UBS laying off dozens of wealth management staff

Move comes as bank revamps the unit's leadership team

Jul 26, 2018 @ 4:11 pm

By Bloomberg News

UBS Group is laying off dozens of staff at its wealth management division as it revamps the unit's leadership team, according to people briefed on the matter.

Stephen Freedman, who was appointed last year as head of sustainable investing solutions at the U.S. wealth management division, was among the cuts, said the people, who asked not to be identified discussing personnel matters. Michael McVicker, who was named Thursday to lead the advisory business within the investment platforms and solutions unit, will continue to lead the sustainable investing efforts, according to a memo the bank sent to staff.

CEO Sergio Ermotti said this week that UBS has begun to cut costs in wealth management following the merger of the U.S. and international division into one super-unit that manages about $2.4 trillion. Martin Blessing and Tom Naratil were tapped to run the global division.

The bank announced a higher second-quarter profit for global wealth management this week, which helped offset the surprise withdrawal of assets by clients.

Those leaving the bank include Glenn Regan, head of the managed solutions and portfolio guidance team, and Craig Jones, who managed separate accounts, FundFire reported earlier this week. Mr. Regan declined to comment, while Mr. Jones didn't immediately return a message on LinkedIn.

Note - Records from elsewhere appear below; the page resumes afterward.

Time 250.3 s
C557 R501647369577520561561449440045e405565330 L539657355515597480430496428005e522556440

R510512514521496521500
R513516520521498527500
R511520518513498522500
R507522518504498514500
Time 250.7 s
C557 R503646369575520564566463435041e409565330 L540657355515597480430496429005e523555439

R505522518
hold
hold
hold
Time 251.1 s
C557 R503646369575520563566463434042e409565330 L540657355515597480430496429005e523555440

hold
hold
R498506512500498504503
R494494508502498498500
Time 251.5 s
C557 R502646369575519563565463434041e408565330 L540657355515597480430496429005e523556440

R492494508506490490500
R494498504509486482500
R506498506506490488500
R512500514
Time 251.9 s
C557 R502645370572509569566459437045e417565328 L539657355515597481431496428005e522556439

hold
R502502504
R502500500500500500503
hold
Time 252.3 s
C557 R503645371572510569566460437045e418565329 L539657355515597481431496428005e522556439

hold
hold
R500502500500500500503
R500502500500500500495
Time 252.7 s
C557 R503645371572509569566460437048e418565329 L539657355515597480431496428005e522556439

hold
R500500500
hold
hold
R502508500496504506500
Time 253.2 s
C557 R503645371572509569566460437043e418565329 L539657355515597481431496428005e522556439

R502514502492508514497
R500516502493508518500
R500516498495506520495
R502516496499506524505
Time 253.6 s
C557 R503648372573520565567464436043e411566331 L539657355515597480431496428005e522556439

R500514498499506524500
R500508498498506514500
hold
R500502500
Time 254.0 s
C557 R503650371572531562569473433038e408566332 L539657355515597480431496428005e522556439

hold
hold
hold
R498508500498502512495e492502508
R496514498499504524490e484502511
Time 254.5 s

UBS added roles for business leaders including Parks Strobridge, who arrived in 2016 and will join the management team for the advisory business, and Casey Jojic, who will be working on the sustainable investing effort with Mr. McVicker. Jim Langham is taking responsibility for investment management research in the Americas in addition to heading mandates investment solutions, according to the memo.

In capital markets, Steve Genyk will oversee principal trading in fixed income. Ed Tishelman was named the head of the institutional sales desk.